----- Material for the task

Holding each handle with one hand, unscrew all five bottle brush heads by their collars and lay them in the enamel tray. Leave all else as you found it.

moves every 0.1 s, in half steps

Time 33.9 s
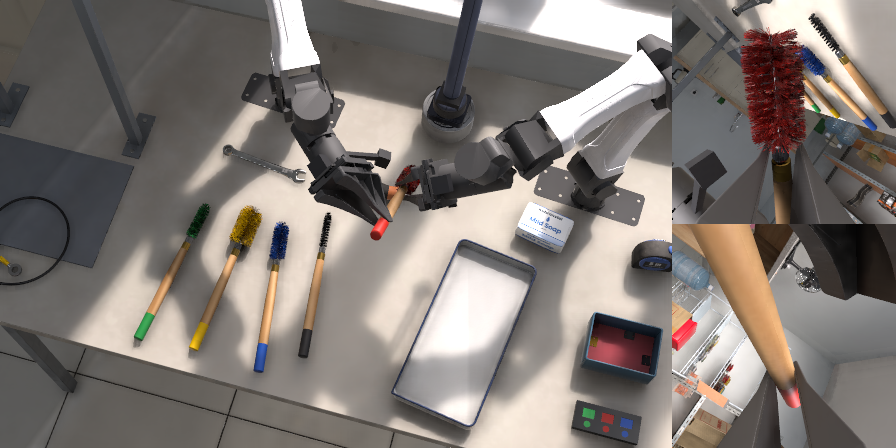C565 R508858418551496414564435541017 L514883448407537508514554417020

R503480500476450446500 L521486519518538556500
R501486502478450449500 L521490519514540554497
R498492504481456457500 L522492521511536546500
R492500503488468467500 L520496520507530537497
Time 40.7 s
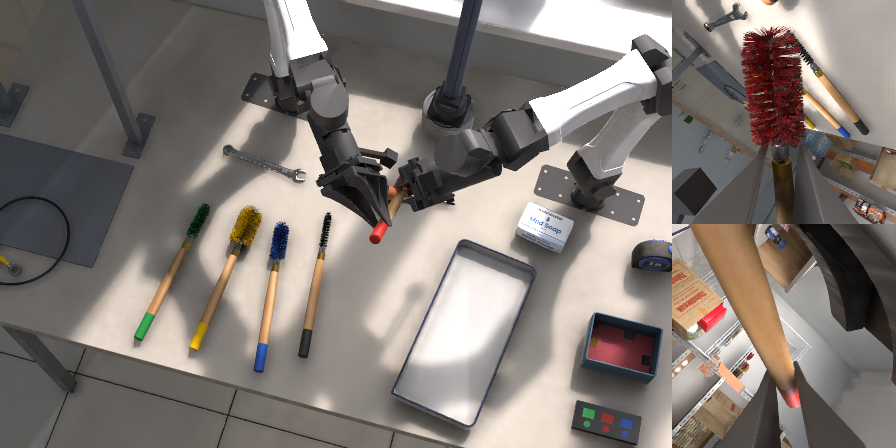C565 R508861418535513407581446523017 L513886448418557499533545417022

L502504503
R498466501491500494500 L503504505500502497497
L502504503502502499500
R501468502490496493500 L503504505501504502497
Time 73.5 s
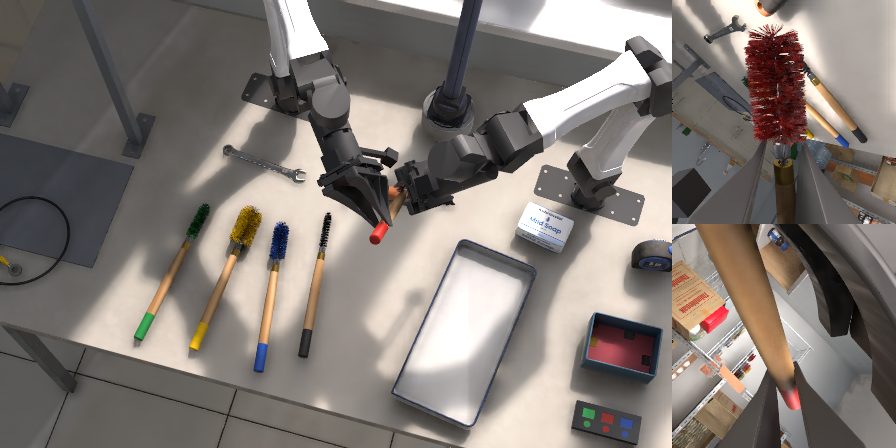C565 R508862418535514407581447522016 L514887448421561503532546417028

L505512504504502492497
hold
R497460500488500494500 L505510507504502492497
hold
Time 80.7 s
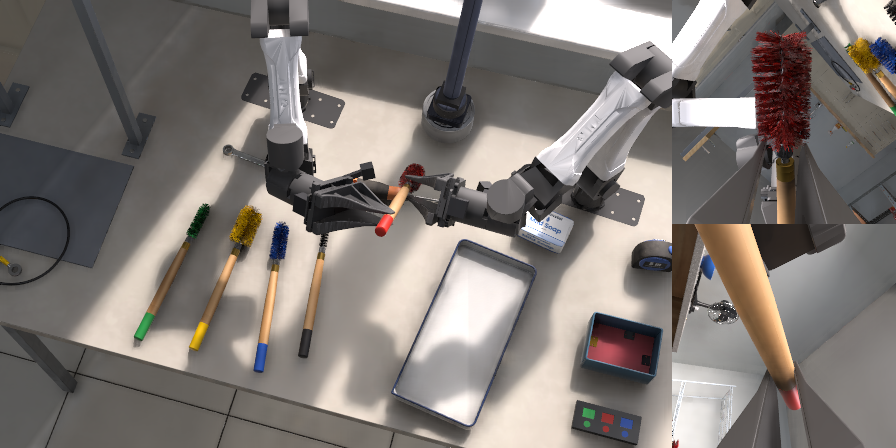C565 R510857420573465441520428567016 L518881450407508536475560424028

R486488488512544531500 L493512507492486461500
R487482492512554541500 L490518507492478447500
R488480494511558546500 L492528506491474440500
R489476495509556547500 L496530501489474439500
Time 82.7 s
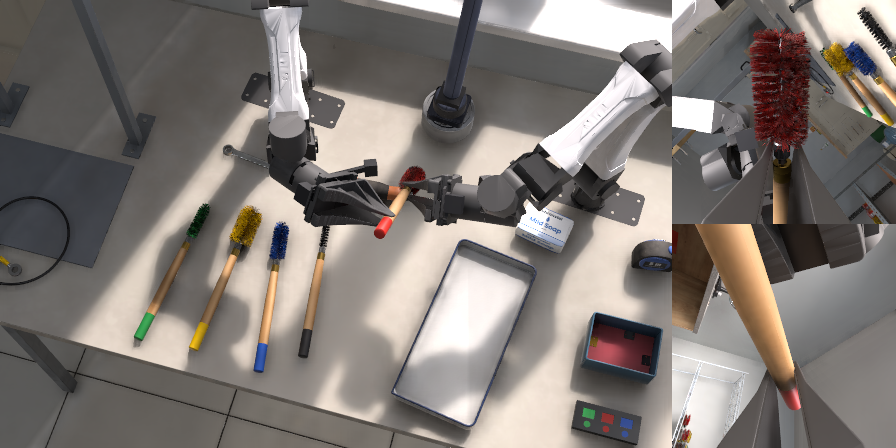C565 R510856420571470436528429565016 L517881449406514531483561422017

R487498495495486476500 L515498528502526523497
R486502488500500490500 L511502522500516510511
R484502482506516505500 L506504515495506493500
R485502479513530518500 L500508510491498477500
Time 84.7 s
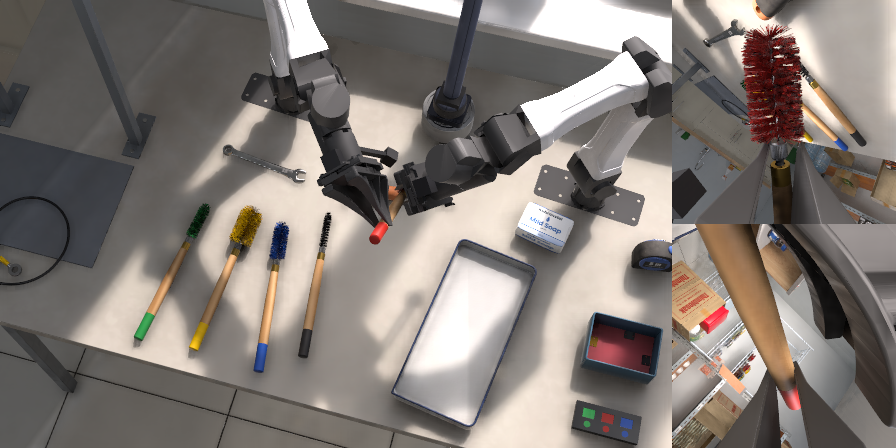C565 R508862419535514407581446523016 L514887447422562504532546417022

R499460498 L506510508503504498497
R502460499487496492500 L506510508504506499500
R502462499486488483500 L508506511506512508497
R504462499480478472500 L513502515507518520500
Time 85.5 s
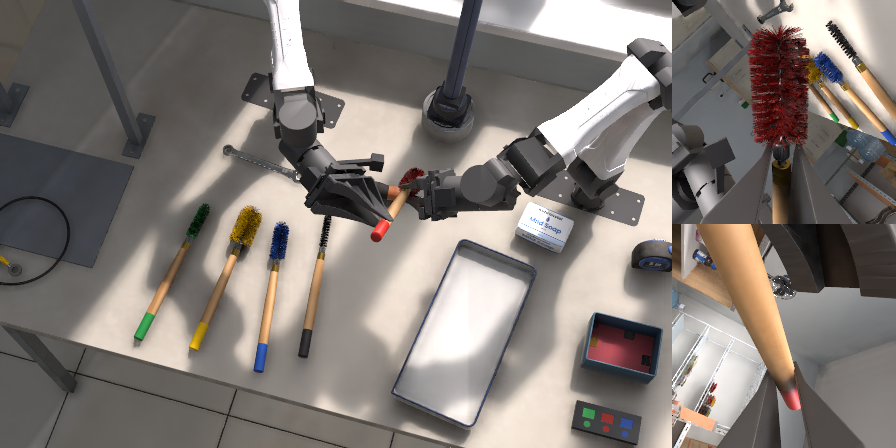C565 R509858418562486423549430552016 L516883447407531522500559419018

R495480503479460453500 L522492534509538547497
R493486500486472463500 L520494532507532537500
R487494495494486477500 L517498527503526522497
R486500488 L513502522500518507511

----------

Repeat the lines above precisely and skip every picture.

Holding each handle with one hand, unscrew all five bottle brush heads by their collars and lay them in the enamel tray. Leave all else as you found it.

moves every 0.1 s, in half steps

Time 33.9 s
C565 R508858418551496414564435541017 L514883448407537508514554417020

R503480500476450446500 L521486519518538556500
R501486502478450449500 L521490519514540554497
R498492504481456457500 L522492521511536546500
R492500503488468467500 L520496520507530537497
Time 40.7 s
C565 R508861418535513407581446523017 L513886448418557499533545417022

L502504503
R498466501491500494500 L503504505500502497497
L502504503502502499500
R501468502490496493500 L503504505501504502497
Time 73.5 s
C565 R508862418535514407581447522016 L514887448421561503532546417028

L505512504504502492497
hold
R497460500488500494500 L505510507504502492497
hold
Time 80.7 s
C565 R510857420573465441520428567016 L518881450407508536475560424028

R486488488512544531500 L493512507492486461500
R487482492512554541500 L490518507492478447500
R488480494511558546500 L492528506491474440500
R489476495509556547500 L496530501489474439500
Time 82.7 s
C565 R510856420571470436528429565016 L517881449406514531483561422017

R487498495495486476500 L515498528502526523497
R486502488500500490500 L511502522500516510511
R484502482506516505500 L506504515495506493500
R485502479513530518500 L500508510491498477500
Time 84.7 s
C565 R508862419535514407581446523016 L514887447422562504532546417022

R499460498 L506510508503504498497
R502460499487496492500 L506510508504506499500
R502462499486488483500 L508506511506512508497
R504462499480478472500 L513502515507518520500
Time 85.5 s
C565 R509858418562486423549430552016 L516883447407531522500559419018

R495480503479460453500 L522492534509538547497
R493486500486472463500 L520494532507532537500
R487494495494486477500 L517498527503526522497
R486500488 L513502522500518507511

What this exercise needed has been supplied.